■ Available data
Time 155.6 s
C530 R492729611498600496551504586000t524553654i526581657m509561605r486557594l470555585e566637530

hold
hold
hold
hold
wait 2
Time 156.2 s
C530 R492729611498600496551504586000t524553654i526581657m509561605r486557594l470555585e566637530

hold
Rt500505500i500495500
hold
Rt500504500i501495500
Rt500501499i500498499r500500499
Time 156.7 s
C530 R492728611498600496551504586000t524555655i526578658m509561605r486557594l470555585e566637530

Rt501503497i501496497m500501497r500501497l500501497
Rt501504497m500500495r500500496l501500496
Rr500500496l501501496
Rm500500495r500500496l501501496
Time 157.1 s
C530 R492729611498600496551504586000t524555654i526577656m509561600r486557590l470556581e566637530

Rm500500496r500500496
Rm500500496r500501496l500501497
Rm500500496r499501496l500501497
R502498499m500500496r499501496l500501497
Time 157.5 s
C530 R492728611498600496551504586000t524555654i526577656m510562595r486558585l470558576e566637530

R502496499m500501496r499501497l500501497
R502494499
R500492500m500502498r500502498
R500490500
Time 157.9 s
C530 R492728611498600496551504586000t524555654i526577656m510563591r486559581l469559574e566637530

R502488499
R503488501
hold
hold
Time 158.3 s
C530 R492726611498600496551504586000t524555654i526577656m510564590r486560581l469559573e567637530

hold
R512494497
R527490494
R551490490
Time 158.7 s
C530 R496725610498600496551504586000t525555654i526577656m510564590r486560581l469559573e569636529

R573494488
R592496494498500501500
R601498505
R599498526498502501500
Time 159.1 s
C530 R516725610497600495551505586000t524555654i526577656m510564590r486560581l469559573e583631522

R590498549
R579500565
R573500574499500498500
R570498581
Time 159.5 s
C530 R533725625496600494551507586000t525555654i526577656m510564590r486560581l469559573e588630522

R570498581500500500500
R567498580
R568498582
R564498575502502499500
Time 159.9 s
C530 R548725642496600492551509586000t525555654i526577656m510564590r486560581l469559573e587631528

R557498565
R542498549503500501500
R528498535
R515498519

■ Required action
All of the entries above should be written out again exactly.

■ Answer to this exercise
Time 155.6 s
C530 R492729611498600496551504586000t524553654i526581657m509561605r486557594l470555585e566637530

hold
hold
hold
hold
wait 2
Time 156.2 s
C530 R492729611498600496551504586000t524553654i526581657m509561605r486557594l470555585e566637530

hold
Rt500505500i500495500
hold
Rt500504500i501495500
Rt500501499i500498499r500500499
Time 156.7 s
C530 R492728611498600496551504586000t524555655i526578658m509561605r486557594l470555585e566637530

Rt501503497i501496497m500501497r500501497l500501497
Rt501504497m500500495r500500496l501500496
Rr500500496l501501496
Rm500500495r500500496l501501496
Time 157.1 s
C530 R492729611498600496551504586000t524555654i526577656m509561600r486557590l470556581e566637530

Rm500500496r500500496
Rm500500496r500501496l500501497
Rm500500496r499501496l500501497
R502498499m500500496r499501496l500501497
Time 157.5 s
C530 R492728611498600496551504586000t524555654i526577656m510562595r486558585l470558576e566637530

R502496499m500501496r499501497l500501497
R502494499
R500492500m500502498r500502498
R500490500
Time 157.9 s
C530 R492728611498600496551504586000t524555654i526577656m510563591r486559581l469559574e566637530

R502488499
R503488501
hold
hold
Time 158.3 s
C530 R492726611498600496551504586000t524555654i526577656m510564590r486560581l469559573e567637530

hold
R512494497
R527490494
R551490490
Time 158.7 s
C530 R496725610498600496551504586000t525555654i526577656m510564590r486560581l469559573e569636529

R573494488
R592496494498500501500
R601498505
R599498526498502501500
Time 159.1 s
C530 R516725610497600495551505586000t524555654i526577656m510564590r486560581l469559573e583631522

R590498549
R579500565
R573500574499500498500
R570498581
Time 159.5 s
C530 R533725625496600494551507586000t525555654i526577656m510564590r486560581l469559573e588630522

R570498581500500500500
R567498580
R568498582
R564498575502502499500
Time 159.9 s
C530 R548725642496600492551509586000t525555654i526577656m510564590r486560581l469559573e587631528

R557498565
R542498549503500501500
R528498535
R515498519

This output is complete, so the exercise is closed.